Table 5 Estimates of the PLS regression coefficients for the two responses
Table 6 Confidence intervals of the PLS regression coefficients for the two responses

6 Conclusion

Socio-economic inequalities are present in various levels in all European countries and available data suggest that the income and health gap is increasing. Many studies have been conducted to explain socio-economic inequalities and much has been learned about the various factors that underlie them.

In this paper, we have investigated inequalities across Italian regions modeling the dependence relationship through the multivariate Partial Least Squares regression model which can be suitable to analyse a data set of simple and composite indicators (predictors highly correlated). As in literature, a great debate concerns the construction of such composite indicators (Fattore, 2017; Alaimo et al., 2021a, b), a comprehensive discussion of the variants of aggregation of simple indicators and their effects when modeling shall be left for future consideration.

Here the inequality has been described by the two simple indicators related to Income and Poverty (responses of the multivariate model) and different determinants have been considered to explain and predict such indicators. Doing so, it results very relevant to improve literacy, numerical and English skills (QualityEdu1), to increase the places authorized in socio-educational services for children aged 0–2 (QualityEdu3), to improve digital skills (QualityEdu6), to increase the employment rate of young people (WorkGrowth2) and decrease the number of young people that do not study and do not work (WorkGrowth3), specially for Campania, Basilicata, Puglia, Calabria, Sicilia and Sardegna.

In general, knowing how different (or not) the inequality is across Italian regions can help policy-makers in deciding what could be a suitable reform to introduce in each region of Italy. Such reforms should require focusing on the reorganisation of the education system or on social operators and their incentives.
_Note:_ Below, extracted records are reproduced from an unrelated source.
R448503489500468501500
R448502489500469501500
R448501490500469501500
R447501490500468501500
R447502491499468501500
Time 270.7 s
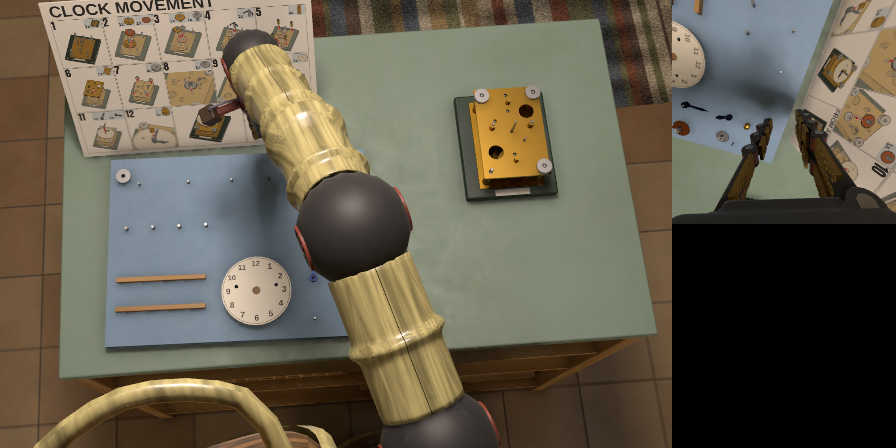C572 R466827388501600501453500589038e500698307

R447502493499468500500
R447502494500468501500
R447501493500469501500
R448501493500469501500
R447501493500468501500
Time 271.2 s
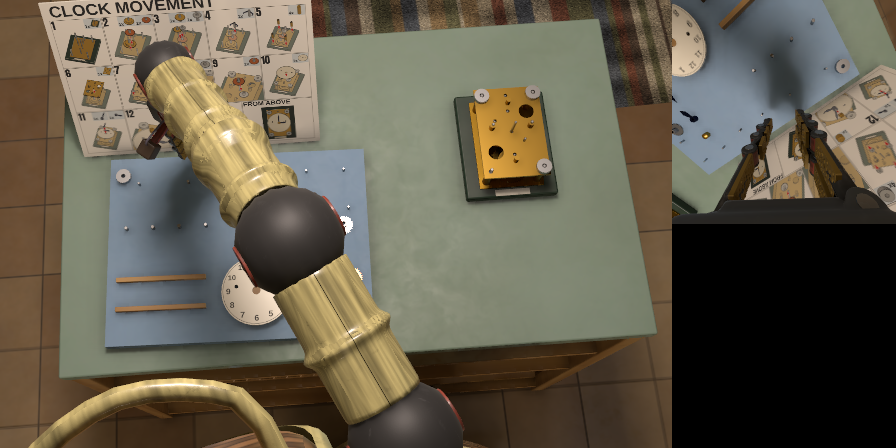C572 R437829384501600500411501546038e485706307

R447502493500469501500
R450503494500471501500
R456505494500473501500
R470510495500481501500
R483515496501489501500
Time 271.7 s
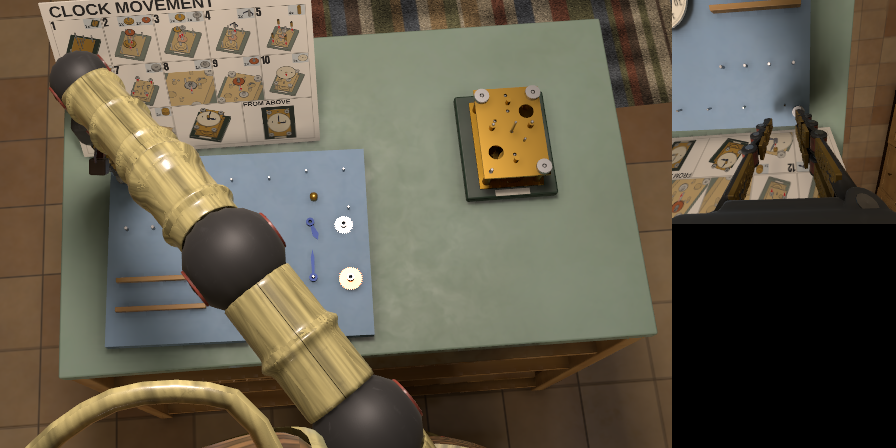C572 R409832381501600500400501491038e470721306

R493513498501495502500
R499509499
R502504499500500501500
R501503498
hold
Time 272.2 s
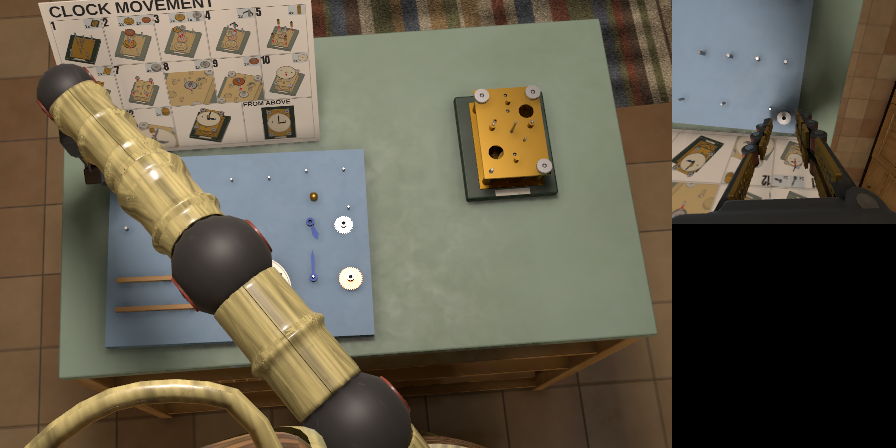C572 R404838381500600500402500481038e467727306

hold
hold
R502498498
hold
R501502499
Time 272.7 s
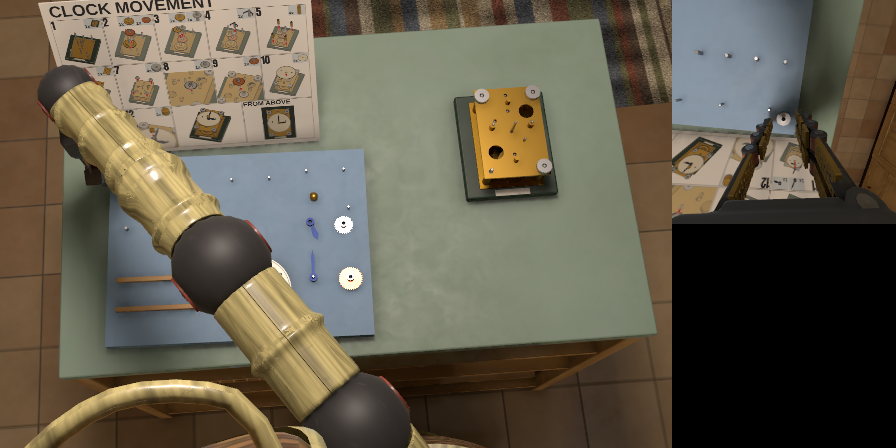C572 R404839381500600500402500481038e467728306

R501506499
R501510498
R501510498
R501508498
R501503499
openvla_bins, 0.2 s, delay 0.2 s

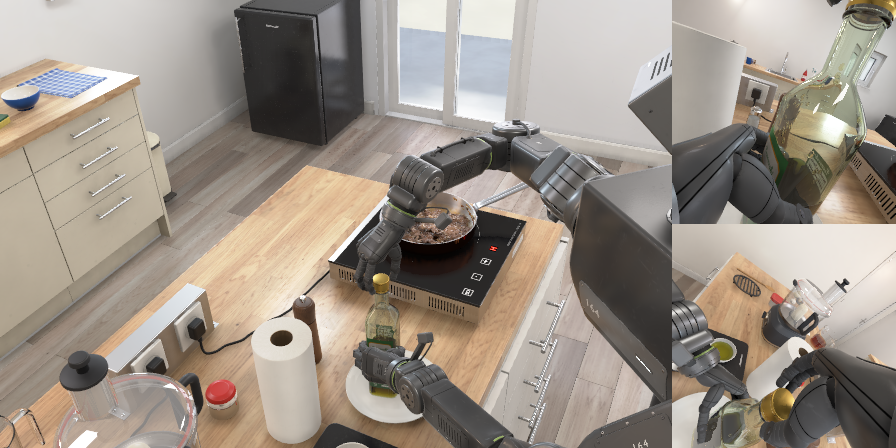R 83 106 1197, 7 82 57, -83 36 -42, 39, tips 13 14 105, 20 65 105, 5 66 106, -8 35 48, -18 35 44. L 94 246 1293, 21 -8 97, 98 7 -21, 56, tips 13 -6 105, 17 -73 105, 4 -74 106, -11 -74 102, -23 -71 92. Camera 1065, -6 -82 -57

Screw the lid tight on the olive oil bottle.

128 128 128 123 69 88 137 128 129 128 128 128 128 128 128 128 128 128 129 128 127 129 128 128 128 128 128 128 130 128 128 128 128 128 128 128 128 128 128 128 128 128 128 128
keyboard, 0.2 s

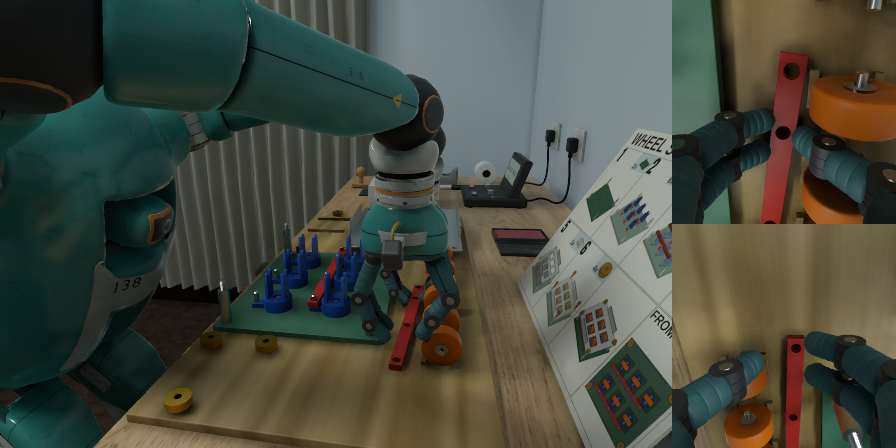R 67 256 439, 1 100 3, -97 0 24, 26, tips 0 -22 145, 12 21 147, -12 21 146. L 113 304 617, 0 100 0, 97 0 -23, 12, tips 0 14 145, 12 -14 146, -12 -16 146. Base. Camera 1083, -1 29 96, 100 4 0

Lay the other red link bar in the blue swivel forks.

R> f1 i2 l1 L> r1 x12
Also this study highlights that Italy can be divided into three distinct macroregions, each exhibiting distinctive characteristics. Northern Italy and some regions of the Centre show higher values than the national average across many indicators of equality, including income, employment, educational opportunities, and health. Some central regions have indicators that fall around the national average. While most of the southern regions experience living conditions significantly below the national average, with limited employment and educational opportunities.

The regional divide is a phenomenon that joins several other European countries besides Italy (like Sweden, Finland, Romania, and Estonia).

The severity of regional disparities in Italy, particularly about the labor market, necessitates the implementation of territorial development policies which focus on providing opportunities to people residing in the southern regions and leveraging untapped potential (Fina et al., 2023). In this study, we propose a reorientation of regional policies to achieve the following objectives:

  • Increase public investment in health and education to stimulate short-term economic activity and enhance the potential for long-term economic growth.

  • Enhance employment support measures to alleviate the challenges faced by individuals in the southern regions. It is essential to emphasize that regional equality not only contributes to social and political cohesion but also serves as a means to face social inequalities and foster sustainable and inclusive economic development.